The glenoid track width is calculated as 83% of the inferior true intact glenoid width minus the width of the anterior glenoid bone defect. If the Hill-Sachs Interval (HSI) is greater than the glenoid track width, the lesion is considered 'off-track' and is at high risk of engaging over the anterior glenoid rim.

Question 5879

Topic: 5. Sports Medicine

During the early stages of flexor tendon healing in Zone II of the hand, the tendon utilizes both intrinsic and extrinsic mechanisms for repair. Which of the following is the primary clinical disadvantage of healing that relies predominantly on extrinsic mechanisms?

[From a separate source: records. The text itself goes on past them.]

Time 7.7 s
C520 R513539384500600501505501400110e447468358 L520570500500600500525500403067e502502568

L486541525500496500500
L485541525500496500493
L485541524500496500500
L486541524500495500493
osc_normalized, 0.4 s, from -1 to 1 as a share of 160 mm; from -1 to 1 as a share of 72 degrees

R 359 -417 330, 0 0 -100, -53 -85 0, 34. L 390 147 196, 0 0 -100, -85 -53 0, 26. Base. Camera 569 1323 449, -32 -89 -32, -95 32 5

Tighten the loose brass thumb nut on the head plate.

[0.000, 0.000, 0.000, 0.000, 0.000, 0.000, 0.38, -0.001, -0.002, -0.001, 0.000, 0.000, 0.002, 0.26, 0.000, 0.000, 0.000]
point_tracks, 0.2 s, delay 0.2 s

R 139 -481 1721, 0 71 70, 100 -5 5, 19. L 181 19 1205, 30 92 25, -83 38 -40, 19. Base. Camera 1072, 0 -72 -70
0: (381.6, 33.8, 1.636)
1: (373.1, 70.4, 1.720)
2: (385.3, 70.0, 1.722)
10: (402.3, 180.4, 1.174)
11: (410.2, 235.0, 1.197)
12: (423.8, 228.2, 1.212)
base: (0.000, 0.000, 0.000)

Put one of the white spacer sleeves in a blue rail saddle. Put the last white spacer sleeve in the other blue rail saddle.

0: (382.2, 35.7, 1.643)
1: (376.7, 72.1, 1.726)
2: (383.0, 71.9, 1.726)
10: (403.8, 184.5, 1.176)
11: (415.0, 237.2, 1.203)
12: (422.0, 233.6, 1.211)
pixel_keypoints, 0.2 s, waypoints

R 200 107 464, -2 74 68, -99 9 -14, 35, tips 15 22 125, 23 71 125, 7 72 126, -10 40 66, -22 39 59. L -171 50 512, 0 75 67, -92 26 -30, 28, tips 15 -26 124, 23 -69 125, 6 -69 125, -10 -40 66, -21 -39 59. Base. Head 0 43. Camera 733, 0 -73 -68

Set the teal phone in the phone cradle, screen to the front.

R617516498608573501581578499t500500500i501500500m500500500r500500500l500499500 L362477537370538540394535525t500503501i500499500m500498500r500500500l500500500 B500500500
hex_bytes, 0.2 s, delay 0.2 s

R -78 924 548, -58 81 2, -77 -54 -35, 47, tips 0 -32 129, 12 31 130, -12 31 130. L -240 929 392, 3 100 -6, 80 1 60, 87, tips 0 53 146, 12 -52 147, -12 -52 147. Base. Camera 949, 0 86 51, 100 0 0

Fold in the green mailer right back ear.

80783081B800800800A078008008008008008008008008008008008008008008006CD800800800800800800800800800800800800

. Delayed restoration of structural tensile strength
. Increased risk of spontaneous tendon rupture
. Formation of dense peritendinous adhesions
. Excessive synovial fluid leakage from the sheath
. Central necrosis of the tendon core

Correct Answer & Explanation

. Formation of dense peritendinous adhesions


Explanation

Extrinsic tendon healing relies on cellular infiltration and capillary ingrowth from the surrounding sheath and tissues. While it provides rapid biological healing, its primary disadvantage is the formation of dense peritendinous adhesions that restrict tendon excursion and normal gliding. Intrinsic healing is preferred to optimize functional outcomes.

Question 5880

Topic: 5. Sports Medicine

Following an ACL reconstruction using a bone-patellar tendon-bone autograft, the graft undergoes 'ligamentization'. During which post-operative time frame is the graft biomechanically at its weakest due to ongoing revascularization and cellular repopulation?

. 1 to 2 weeks
. 6 to 12 weeks
. 6 to 9 months
. 12 to 18 months
. 2 to 3 years

Correct Answer & Explanation

. 6 to 12 weeks


Explanation

The ligamentization process includes initial necrosis, revascularization/cellular repopulation (remodeling), and maturation. Biomechanically, the graft is at its weakest during the early remodeling phase, typically around 6 to 12 weeks post-operatively, making it highly susceptible to rupture if exposed to excessive stress or premature return to sport.